Wuxi Jinlianshun Alumínio Co. 2026.08.14

Um lote de núcleos de alumínio recém-soldados ficou em um depósito por duas semanas antes que um pó branco aparecesse ao redor das juntas. Sob ampliação, a área próxima aos filetes apresentou corrosão. A liga de brasagem estava correta e o perfil do forno correspondia às especificações, mas as peças falharam mesmo assim. A causa foi o fluxo. A equipe de produção escolheu um fluxo agressivo à base de cloreto para melhor umedecimento e ignorou o enxágue com água quente porque os núcleos tinham canais fechados que tornavam a limpeza pouco confiável. Essa decisão transformou uma brasagem bem-sucedida em uma falha por corrosão esperando para acontecer.

A primeira pergunta a ser respondida ao selecionar o fluxo para brasagem de alumínio não é preço ou marca. É se o resíduo de fluxo pode ser tolerado dentro da peça acabada. Os fluxos corrosivos e não corrosivos se comportam de maneira muito diferente após o ciclo de brasagem, e essa diferença determina se as peças precisam de uma linha de limpeza pós-brasagem, se os resíduos podem ser deixados no local e por quanto tempo a junta sobreviverá em serviço. Este artigo explica essas diferenças e fornece critérios práticos para escolher e qualificar o fluxo para produção.

Fluxo corrosivo vs não corrosivo: o que realmente muda

Fluxos corrosivos e não corrosivos representam duas filosofias de produção diferentes. Supõe-se que o resíduo será removido. O outro assume que o resíduo permanecerá.

Antes que a brasagem possa ocorrer, o fluxo deve romper a camada de óxido de alumínio no metal base. O óxido de alumínio é estável e difícil de derreter e se forma quase instantaneamente em uma superfície limpa de alumínio. Nenhum metal de adição pode molhar o metal base até que a película de óxido seja removida ou rompida. O fluxo faz isso atacando quimicamente o óxido na temperatura de brasagem, permitindo que a carga fundida flua e forme um filete.

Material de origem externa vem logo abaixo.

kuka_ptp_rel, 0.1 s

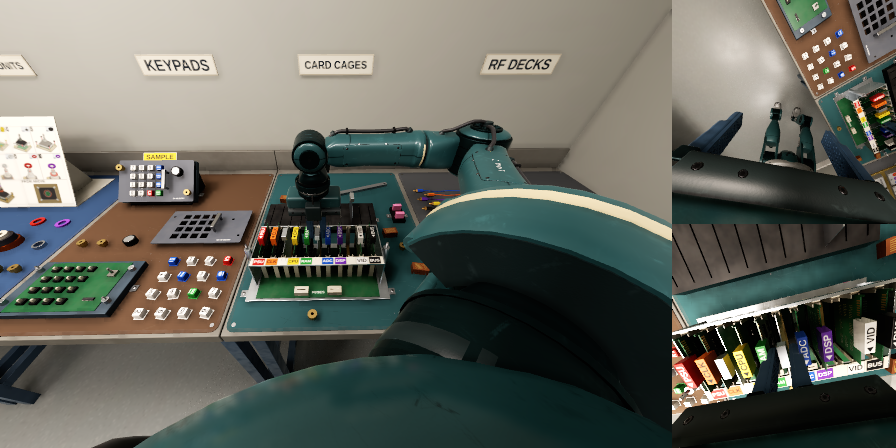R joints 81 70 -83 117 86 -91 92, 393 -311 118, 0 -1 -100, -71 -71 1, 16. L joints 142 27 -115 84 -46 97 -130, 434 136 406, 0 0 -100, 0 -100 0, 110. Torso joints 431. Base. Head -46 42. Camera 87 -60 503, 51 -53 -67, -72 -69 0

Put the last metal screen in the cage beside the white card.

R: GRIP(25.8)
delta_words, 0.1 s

Os fluxos corrosivos são normalmente baseados em sais de cloreto. Eles são agressivos na dissolução de óxido de alumínio e podem funcionar em uma ampla gama de condições de forno. Mas seus resíduos absorvem a umidade do ar, formam eletrólitos condutores e atacam o metal base do alumínio com o tempo. Isso significa que cada peça soldada deve ser cuidadosamente lavada após a brasagem, geralmente em água quente com agitação, às vezes com aditivos químicos. Se algum resíduo permanecer em uma fenda, canal fechado ou fenda estreita nas aletas, a corrosão começará aí.

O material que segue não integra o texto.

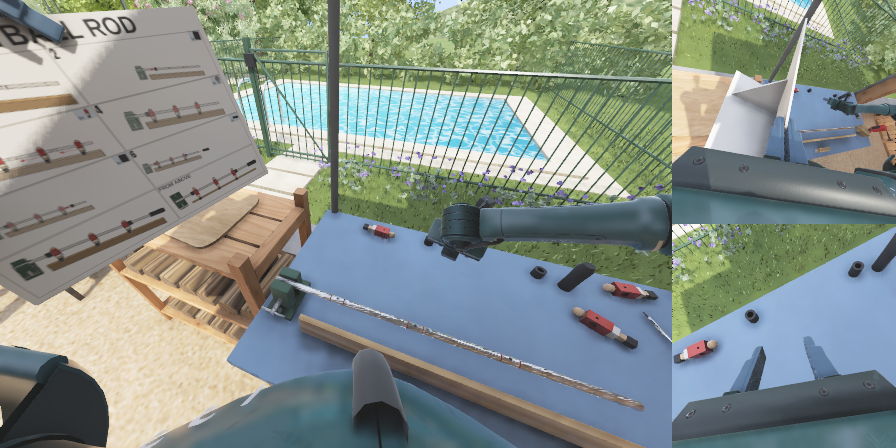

Os fluxos não corrosivos são baseados em compostos de fluoroaluminato de potássio. Seus resíduos são insolúveis em água, não absorvem umidade e geralmente são compatíveis com o alumínio em serviço. Eles são menos agressivos que os fluxos de cloreto, portanto requerem uma superfície mais limpa e uma atmosfera de forno mais controlada. Mas uma vez concluído o ciclo de brasagem, o resíduo pode permanecer no local sem risco imediato de corrosão.

A tabela a seguir resume as diferenças práticas.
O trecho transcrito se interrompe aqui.